Adam Shimi ; Aurélie Hurault ; Philippe Queinnec - Characterization and Derivation of Heard-Of Predicates for Asynchronous Message-Passing Models

lmcs:6929 - Logical Methods in Computer Science, September 17, 2021, Volume 17, Issue 3 - https://doi.org/10.46298/lmcs-17(3:26)2021
Characterization and Derivation of Heard-Of Predicates for Asynchronous Message-Passing Models

Authors: Adam Shimi ; Aurélie Hurault ; Philippe Queinnec

In distributed computing, multiple processes interact to solve a problem together. The main model of interaction is the message-passing model, where processes communicate by exchanging messages. Nevertheless, there are several models varying along important dimensions: degree of synchrony, kinds of faults, number of faults... This variety is compounded by the lack of a general formalism in which to abstract these models. One way to bring order is to constrain these models to communicate in rounds. This is the setting of the Heard-Of model, which captures many models through predicates on the messages sent in a round and received on time. Yet, it is not easy to define the predicate that captures a given operational model.
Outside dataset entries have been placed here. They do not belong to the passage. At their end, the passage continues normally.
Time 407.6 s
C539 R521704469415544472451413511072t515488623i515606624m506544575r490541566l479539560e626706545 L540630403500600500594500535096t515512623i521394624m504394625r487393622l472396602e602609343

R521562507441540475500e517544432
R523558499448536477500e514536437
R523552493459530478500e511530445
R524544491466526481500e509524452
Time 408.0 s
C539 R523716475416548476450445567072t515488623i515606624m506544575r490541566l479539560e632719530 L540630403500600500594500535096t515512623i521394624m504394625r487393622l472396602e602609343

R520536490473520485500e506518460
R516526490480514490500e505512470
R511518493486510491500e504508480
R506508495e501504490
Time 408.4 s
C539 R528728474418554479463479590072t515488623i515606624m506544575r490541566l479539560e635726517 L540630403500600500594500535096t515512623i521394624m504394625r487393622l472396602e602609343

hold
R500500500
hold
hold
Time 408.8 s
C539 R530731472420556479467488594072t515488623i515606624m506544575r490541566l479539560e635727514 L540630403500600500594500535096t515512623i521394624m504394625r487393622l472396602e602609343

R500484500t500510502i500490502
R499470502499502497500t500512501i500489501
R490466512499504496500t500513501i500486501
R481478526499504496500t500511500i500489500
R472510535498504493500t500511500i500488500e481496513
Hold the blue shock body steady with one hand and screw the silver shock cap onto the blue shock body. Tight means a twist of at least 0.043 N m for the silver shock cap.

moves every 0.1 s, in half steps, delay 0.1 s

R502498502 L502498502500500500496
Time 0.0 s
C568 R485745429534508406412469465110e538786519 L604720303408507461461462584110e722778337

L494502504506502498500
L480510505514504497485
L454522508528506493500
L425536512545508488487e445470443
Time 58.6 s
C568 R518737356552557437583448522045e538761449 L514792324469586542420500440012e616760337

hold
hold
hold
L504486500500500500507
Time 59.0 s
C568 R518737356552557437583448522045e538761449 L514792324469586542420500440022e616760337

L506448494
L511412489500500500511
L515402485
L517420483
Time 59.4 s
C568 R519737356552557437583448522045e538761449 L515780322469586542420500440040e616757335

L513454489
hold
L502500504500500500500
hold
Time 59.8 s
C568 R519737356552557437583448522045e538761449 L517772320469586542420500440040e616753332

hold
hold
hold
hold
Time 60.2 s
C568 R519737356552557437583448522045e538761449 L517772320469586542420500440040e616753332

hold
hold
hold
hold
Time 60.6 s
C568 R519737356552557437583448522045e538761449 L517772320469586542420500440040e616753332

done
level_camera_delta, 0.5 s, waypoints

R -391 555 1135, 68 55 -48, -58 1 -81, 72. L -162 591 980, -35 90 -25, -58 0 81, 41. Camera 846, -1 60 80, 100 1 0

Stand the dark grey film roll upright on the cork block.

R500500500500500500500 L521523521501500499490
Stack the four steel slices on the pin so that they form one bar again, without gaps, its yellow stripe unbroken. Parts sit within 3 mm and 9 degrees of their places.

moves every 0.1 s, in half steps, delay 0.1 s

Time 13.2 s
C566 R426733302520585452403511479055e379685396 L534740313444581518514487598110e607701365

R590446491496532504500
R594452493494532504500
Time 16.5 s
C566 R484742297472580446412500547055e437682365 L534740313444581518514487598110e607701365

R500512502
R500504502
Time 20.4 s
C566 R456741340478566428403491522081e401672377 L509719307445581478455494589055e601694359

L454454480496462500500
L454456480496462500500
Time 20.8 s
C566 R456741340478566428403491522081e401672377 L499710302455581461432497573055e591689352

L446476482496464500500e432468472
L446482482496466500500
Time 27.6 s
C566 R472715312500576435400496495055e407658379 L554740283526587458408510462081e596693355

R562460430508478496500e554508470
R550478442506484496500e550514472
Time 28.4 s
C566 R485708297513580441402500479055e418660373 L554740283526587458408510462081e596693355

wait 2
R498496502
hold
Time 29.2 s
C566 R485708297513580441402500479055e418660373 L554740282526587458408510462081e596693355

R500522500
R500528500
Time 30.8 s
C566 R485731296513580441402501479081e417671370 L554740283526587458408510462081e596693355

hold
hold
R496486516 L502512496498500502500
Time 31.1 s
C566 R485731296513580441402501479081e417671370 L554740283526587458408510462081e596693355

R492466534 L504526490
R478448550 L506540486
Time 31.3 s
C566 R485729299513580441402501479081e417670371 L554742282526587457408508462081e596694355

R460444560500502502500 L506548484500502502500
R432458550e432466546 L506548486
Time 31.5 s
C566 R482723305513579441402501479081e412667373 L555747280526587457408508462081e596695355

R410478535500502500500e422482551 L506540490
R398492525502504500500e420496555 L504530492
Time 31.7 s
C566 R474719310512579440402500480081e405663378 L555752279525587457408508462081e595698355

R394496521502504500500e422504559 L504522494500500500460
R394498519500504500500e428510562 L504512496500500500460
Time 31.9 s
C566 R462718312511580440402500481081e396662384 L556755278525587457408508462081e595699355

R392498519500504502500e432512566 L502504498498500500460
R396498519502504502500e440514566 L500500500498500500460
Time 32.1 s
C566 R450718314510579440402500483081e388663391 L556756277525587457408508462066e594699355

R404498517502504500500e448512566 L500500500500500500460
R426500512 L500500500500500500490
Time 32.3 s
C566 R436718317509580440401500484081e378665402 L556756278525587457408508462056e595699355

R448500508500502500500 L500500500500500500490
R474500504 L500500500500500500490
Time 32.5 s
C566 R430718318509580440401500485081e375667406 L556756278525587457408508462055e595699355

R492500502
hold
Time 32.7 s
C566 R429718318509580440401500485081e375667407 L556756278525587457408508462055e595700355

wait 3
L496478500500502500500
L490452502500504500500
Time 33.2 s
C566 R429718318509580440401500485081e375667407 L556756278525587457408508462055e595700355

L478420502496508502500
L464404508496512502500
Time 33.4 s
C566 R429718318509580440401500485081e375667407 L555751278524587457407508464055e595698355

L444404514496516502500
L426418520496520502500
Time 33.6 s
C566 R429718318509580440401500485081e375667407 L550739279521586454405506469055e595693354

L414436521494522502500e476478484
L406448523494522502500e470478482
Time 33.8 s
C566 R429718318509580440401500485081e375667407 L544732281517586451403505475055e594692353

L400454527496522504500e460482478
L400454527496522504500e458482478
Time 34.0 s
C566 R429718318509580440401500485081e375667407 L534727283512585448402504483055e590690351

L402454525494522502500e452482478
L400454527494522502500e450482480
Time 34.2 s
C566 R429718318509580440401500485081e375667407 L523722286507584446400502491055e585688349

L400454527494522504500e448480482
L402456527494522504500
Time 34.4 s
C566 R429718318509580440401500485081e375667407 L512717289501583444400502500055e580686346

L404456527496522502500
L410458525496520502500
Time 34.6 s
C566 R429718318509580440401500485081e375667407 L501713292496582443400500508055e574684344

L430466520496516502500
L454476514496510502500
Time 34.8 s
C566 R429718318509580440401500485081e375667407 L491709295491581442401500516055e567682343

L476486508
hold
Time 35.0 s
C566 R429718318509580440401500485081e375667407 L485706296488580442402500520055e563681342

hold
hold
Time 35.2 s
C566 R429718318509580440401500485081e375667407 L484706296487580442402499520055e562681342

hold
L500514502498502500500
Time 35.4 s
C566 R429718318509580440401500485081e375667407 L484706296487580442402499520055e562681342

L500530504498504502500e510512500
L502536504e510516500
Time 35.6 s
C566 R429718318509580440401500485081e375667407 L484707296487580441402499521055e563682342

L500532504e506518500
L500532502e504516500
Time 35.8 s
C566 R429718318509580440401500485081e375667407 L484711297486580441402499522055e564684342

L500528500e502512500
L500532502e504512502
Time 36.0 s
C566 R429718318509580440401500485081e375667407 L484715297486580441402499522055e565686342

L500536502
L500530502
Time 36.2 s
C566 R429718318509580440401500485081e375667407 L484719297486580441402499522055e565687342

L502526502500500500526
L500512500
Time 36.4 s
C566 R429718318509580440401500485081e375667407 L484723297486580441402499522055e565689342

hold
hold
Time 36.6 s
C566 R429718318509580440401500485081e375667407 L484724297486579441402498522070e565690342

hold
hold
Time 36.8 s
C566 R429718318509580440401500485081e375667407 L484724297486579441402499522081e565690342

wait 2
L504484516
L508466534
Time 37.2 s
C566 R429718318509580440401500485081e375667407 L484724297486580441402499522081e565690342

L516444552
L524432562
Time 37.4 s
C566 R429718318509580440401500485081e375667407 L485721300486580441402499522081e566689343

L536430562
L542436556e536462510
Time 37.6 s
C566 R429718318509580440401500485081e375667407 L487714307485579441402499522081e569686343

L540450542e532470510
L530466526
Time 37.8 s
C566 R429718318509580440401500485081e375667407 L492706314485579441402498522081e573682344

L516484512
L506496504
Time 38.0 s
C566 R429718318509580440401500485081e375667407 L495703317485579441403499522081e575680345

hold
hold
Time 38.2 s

The question is even harder for the asynchronous case, as unbounded message delay means the implementation of rounds must depend on details of the model. This paper shows that characterising asynchronous models by heard-of predicates is indeed meaningful. This characterization relies on delivered predicates, an intermediate abstraction between the informal operational model and the heard-of predicates. Our approach splits the problem into two steps: first extract the delivered model capturing the informal model, and then characterize the heard-of predicates that are generated by this delivered model. For the first part, we provide examples of delivered predicates, and an approach to derive more. It uses the intuition that complex models are a composition of simpler models. We define operations like union, succession or repetition that make it easier to derive complex delivered predicates from simple ones while retaining expressivity. For the second part, we formalize and study strategies for when to change rounds. Intuitively, the characterizing predicate of a model is the one generated by a strategy that waits for as much messages as possible, without blocking forever.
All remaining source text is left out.